Another Data::FormValidator Filter

barbie on 2009-08-10T13:23:21

At YAPC::Europe 2009 last week, I launched the Conference Survey during the final keynote, and almost immediately people began submitting their responses. I'll be posting more about the surveys later in the week, but this post concerns itself with a specific technical aspect.

Smylers, being a rather clever fellow, likes to find the edge cases. He found one such edge case in the survey submissions, and although it wasn't a vulnerability, it was potential providing a misleading error to users. The problem arose due to the use of what are usually refered to as Microsoft "smart" characters. These are the characters that don't conform to standard Unicode character sets, as they use a range that is supposed to be reserved for control characters (see Wikipedia for more details).

Smylers had entered an en-dash character and some double quote characters from a Windows machine, and had attempted to submit one of the talk feedback forms. The result was a rather confusing error. The reason being that the backend of the survey system had deleted the field with the smart characters, because they were part of a range not accepted as string characters by the validation code, and flagged as an input error. The solution was to add a filter to the Data::FormValidator profile and translate the characters into something more sensible, before validating the input string. Which is what I did.

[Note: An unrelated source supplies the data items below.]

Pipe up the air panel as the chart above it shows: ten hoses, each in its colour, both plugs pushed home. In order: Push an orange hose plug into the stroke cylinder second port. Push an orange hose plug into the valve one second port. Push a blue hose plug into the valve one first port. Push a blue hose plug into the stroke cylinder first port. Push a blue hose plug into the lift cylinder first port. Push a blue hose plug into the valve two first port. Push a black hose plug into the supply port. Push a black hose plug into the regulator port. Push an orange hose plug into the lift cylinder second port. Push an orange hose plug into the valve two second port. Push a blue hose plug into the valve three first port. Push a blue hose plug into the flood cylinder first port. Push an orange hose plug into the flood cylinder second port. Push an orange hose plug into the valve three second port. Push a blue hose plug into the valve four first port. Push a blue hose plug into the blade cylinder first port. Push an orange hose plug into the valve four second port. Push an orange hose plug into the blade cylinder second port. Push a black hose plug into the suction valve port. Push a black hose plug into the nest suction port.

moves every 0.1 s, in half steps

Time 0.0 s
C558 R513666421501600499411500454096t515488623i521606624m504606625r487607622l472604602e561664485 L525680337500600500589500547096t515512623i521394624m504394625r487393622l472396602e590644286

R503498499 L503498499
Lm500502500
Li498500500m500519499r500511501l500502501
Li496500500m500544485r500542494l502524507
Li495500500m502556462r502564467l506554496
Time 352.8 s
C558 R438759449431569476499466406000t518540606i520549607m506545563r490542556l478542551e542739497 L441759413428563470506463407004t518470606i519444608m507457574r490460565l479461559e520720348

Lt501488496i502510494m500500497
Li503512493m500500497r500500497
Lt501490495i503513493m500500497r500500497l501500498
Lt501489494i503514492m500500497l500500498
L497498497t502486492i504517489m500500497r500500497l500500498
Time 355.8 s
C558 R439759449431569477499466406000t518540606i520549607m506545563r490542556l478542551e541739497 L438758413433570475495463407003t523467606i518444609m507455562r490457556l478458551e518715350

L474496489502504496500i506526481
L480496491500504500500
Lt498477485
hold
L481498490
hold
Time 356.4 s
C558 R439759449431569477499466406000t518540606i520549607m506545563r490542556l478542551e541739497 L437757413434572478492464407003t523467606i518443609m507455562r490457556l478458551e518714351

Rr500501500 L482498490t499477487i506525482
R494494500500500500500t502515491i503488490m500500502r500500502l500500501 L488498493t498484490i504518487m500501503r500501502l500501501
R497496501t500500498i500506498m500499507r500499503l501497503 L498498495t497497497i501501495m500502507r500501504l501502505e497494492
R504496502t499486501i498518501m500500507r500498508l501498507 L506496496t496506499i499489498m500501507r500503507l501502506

As a result Data-FormValidator-Filters-Demoroniser is now winging its way to CPAN. The code has been in the backend system for sometime, just not in the right place to pre-validate input strings. As it turned out it was much easier to abstract it and create a new module than rewrite some of the internal code.

My thanks to Smylers for initially spotting and reporting the bug, the guys behind Data::FormValidator for making it so easy to add the filter, and Dave Wheeler for already implementing many of the translations via his Encode::ZapCP1252 module.

But shouldn't that be done at decoding?

zby on 2009-08-11T08:40:43

I mean at the time of converting byte stream into characters.

Unicode

Smylers on 2009-08-19T11:40:04

Actually they were standard Unicode characters. And I wasn't actually trying to find edge cases; I was just aiming for nice typography and stumbled upon the bug by accident!

For the record, I'd like it to be known I wasn't anywhere near Windows! I was actually using Ubuntu Linux running Gnome. Keyboard preferences lets you define a 'compose' key (I chose Caps Lock, cos that isn't something I ever use) then you can type sequences like Compose --- to get an em dash, or Compose "< to get opening curly quotes; the sequences are reasonably mnemonic.

And those are legitimate Unicode characters. Latin-1 doesn't have them, but then Latin-1 is only an 8-bit encoding so doesn't have most characters. Windows CP1252 caused problems by being kind-of like Latin-1, but with additional characters filling in slots Latin-1 left unused; CP1252 text often got mislabelled as Latin-1, messing things up for non-Windows users.

But all the CP1252 characters are in Unicode, and today you're much better off using the Unicode UTF-8 encoding than either Latin-1 or CP1252, especially on the web.

(And apologies for the delayed response; feed backlog built up while away.)